At its most abstract level, could we create a prompt system for synthesizers? People can make incredible music with the graphical programming language MaxMSP. Can we simplify creating MaxMSP patches with GPT4? MaxMSP is just code, after all! This isn’t that far away from what I can tell. GPT4 knows what pd is (it’s the open source version of MaxMSP), and it can sort of help you get started building patches. I asked it to create a pd patch of a simple additive synthesizer, and it gave me a long spiel and “a simplified textual diagram of what the patch might look like.”
Tightening this up seems pretty straightforward, doesn't it?
Moving from code to information retrieval, could we build better search tools for the vast collection of sounds we now have access to? Ableton Live ships with gigabytes of presets, and finding the one you have in mind can take hours. Can we build a chatbot that helps us navigate the infinite sea of sounds? As it exists now, the search capabilities in software like Ableton Live only index the keywords in the names of the presets. What if they could get access to more metadata? Perhaps search could then return a list of instruments and plugins associated with a natural language prompt. More ambitiously, what about sound search? Could we take a sample of music and suggest sample packs that might get you close to emulating the style? Bringing richer data to this search could open up endless creative possibilities.
Another idea that’s probably within our reach is converting existing songs into playable instruments. Ableton Live already has an “audio to midi” converter that takes sounds and converts the melody and rhythm into primitive computer music code.
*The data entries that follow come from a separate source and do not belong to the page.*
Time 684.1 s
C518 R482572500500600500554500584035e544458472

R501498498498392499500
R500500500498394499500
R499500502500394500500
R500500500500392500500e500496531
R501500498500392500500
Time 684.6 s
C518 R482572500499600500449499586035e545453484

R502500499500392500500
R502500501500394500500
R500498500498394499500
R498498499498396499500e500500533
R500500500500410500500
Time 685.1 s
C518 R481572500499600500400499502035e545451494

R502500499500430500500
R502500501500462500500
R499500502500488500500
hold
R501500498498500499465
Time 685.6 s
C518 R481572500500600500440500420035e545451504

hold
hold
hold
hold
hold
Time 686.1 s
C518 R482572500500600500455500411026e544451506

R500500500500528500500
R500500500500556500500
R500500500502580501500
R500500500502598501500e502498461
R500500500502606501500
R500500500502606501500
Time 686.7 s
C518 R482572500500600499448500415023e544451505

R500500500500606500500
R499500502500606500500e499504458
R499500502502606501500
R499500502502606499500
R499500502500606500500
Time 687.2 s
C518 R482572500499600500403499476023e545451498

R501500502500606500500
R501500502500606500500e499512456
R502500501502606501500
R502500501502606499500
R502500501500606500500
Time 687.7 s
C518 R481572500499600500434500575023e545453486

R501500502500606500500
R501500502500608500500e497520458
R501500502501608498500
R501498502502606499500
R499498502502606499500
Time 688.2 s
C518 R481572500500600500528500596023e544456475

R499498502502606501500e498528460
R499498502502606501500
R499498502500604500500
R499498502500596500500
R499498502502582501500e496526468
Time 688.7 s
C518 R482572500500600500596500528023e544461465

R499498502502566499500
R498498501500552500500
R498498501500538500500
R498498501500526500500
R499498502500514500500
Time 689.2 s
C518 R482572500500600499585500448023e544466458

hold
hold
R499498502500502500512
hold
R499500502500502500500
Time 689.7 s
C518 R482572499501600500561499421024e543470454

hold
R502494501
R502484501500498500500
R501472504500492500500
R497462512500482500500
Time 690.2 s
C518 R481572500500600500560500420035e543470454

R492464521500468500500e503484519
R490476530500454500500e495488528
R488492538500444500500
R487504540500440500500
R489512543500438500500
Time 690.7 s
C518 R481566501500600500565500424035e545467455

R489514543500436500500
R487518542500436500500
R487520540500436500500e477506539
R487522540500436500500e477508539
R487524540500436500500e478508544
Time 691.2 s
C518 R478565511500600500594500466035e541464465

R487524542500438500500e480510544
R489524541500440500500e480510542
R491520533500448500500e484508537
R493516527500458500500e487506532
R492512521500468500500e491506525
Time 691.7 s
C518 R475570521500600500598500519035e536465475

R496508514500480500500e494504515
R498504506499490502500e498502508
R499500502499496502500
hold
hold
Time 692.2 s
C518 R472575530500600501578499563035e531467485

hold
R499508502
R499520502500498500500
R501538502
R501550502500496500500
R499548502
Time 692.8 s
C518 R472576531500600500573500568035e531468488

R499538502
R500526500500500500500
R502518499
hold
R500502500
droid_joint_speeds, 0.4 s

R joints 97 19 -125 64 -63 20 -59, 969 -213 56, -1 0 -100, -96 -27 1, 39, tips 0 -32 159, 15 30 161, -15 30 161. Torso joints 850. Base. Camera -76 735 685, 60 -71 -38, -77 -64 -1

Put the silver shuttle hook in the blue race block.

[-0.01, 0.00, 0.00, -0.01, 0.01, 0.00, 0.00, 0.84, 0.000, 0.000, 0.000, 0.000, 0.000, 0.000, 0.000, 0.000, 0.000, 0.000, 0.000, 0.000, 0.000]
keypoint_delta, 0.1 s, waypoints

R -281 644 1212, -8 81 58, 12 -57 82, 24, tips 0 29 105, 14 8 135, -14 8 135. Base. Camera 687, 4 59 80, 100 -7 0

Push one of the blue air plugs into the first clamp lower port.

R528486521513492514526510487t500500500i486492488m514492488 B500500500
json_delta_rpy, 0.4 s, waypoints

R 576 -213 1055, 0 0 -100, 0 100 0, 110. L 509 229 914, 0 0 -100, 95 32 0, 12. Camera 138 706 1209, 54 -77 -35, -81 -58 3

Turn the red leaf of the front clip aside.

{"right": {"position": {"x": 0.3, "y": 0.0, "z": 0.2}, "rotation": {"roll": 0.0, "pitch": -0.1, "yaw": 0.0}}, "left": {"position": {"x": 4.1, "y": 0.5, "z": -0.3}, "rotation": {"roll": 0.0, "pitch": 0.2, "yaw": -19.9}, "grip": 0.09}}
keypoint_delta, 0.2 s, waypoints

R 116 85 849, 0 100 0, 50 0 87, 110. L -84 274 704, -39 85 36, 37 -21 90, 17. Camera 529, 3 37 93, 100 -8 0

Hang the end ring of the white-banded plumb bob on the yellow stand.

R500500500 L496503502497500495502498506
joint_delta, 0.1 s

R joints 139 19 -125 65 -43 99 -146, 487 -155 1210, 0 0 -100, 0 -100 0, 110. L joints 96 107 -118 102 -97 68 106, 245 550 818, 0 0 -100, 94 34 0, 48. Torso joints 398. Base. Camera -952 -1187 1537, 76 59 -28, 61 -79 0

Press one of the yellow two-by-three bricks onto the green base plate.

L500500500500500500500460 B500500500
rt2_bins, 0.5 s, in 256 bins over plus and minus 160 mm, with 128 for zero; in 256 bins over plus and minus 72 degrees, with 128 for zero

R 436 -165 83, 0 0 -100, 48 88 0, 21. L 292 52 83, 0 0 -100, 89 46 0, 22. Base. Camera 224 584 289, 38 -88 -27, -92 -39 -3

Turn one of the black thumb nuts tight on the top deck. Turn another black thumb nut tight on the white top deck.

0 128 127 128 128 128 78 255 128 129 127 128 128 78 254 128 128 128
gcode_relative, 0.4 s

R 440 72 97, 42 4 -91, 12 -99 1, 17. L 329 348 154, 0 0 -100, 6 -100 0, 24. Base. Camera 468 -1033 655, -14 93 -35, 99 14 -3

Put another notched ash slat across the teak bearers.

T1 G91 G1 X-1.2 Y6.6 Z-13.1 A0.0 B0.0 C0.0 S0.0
Could better AI tooling take a recording and produce a sampler instrument that recreates something that approximates the input’s nuance? Maybe we could upload a band’s recording, extract melodies and rhythms of the different players, and give continuous control parameters that the producer could manipulate. Where are we with source separation technology?
The issue with my wishlist is music remains a low-margin business. Listening, playing, and dancing to music are fundamental to our lives, but you’re not going to get a big VC check to innovate them. So a last question: Can you build the sorts of projects I’m asking about using cheap, open-source models? My guess is you can! And someone really should.